Hair is an appendage of the epidermis formed by three main structures: the medulla, the cortex and the cuticle. It is composed mainly of keratin and a mixture of lipids located between both the cortex and cuticle, and the cuticles themselves. Hair lipids have a similar function to the lipid barrier of skin; i.e., to maintain the integrity of the hair fiber.1
The hair exposome is the sum of multiple exposure factors affecting an individual’s hair throughout his or her life. These factors may include exposure to high temperatures due to hair dryers, flat irons, etc.; or to aggressive chemistries with high pH levels, such as hair bleaches or dyes.
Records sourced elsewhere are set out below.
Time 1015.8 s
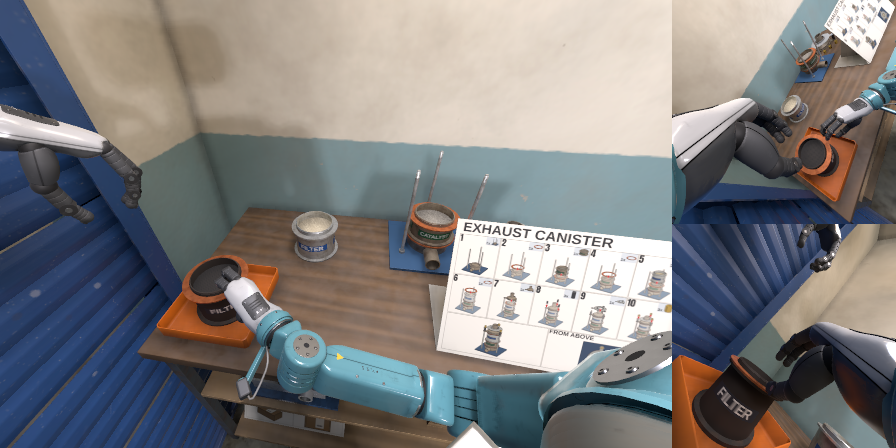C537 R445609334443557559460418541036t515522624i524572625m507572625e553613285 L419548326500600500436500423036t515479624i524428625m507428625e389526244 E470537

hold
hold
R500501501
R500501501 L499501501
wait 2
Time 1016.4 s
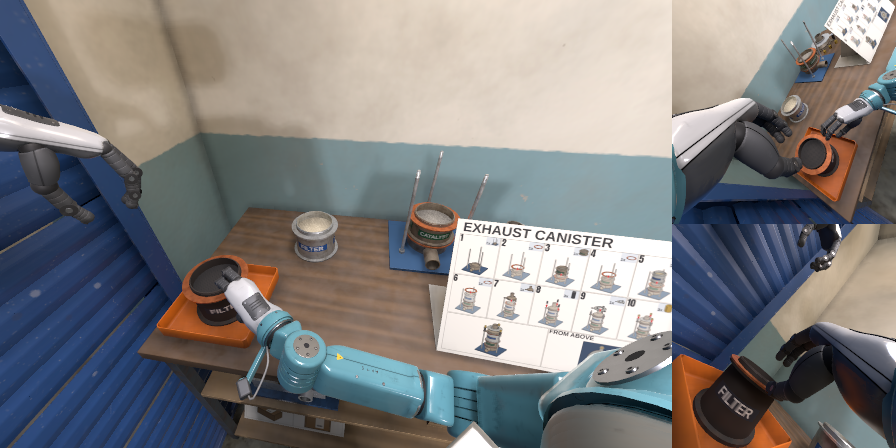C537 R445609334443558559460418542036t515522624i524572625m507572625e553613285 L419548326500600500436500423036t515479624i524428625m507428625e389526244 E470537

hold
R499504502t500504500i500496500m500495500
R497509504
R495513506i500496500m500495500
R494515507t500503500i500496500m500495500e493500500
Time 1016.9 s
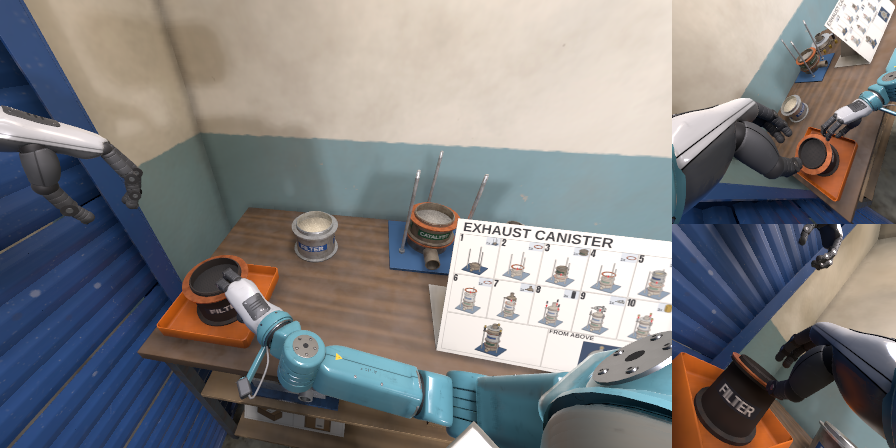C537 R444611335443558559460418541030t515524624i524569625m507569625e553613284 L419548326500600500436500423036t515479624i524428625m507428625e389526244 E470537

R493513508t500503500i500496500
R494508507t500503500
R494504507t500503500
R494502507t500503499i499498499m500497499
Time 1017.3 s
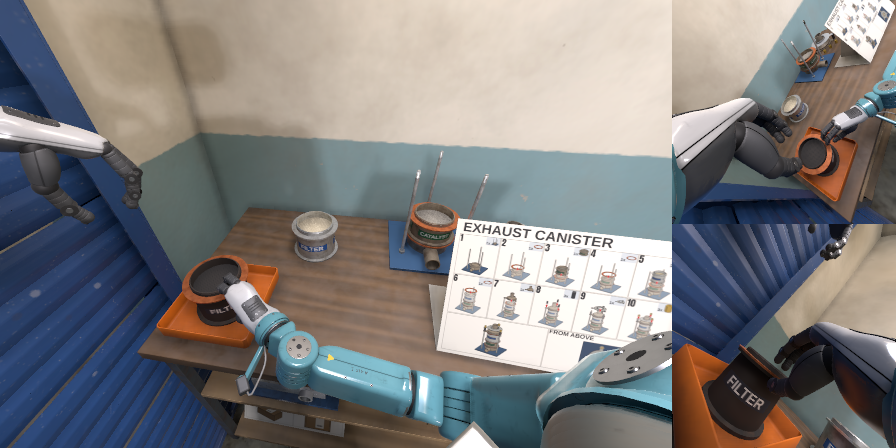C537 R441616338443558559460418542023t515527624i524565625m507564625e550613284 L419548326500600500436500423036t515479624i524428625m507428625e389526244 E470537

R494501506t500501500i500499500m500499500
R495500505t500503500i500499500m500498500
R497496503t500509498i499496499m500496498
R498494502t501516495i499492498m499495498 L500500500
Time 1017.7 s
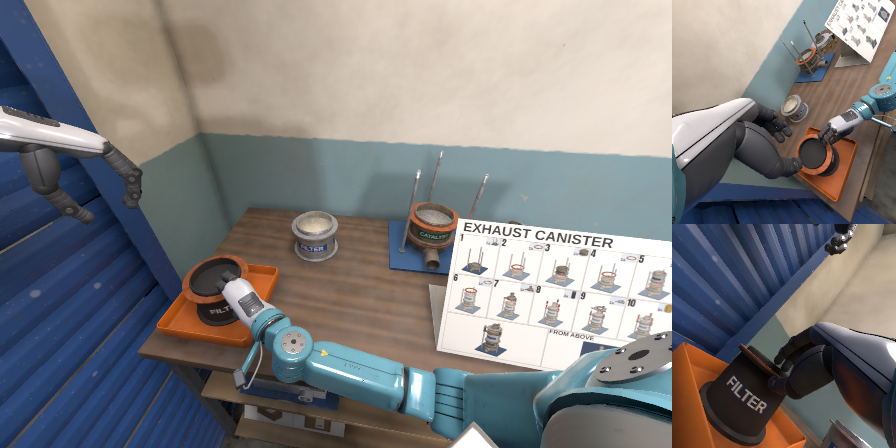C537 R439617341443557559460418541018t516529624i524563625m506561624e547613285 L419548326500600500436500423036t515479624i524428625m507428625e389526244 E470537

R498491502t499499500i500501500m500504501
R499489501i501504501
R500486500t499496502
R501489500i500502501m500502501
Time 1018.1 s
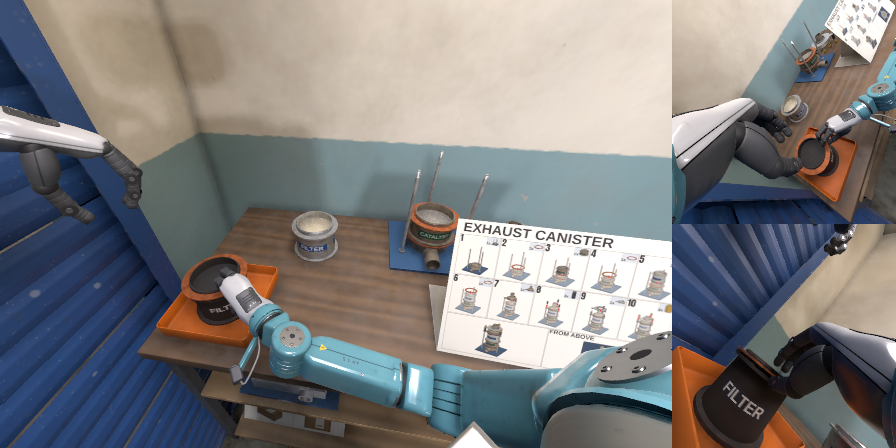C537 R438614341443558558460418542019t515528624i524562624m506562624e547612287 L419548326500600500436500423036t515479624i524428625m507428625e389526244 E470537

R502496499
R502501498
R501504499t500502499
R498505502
Together with environmental assaults from sunlight and pollution, these factors damage the hair’s fibers.2
Such damage appears in the form of keratin degradation,3 loss of lipids, the oxidation of pigments, etc., and translates as a loss in the mechanical properties, hydration, color and brightness of hair, along with split ends and brittleness.4 While some commercial hair formulas help to mitigate these effects, their benefits are generally limited due to a low capacity to cover and penetrate the hair fiber.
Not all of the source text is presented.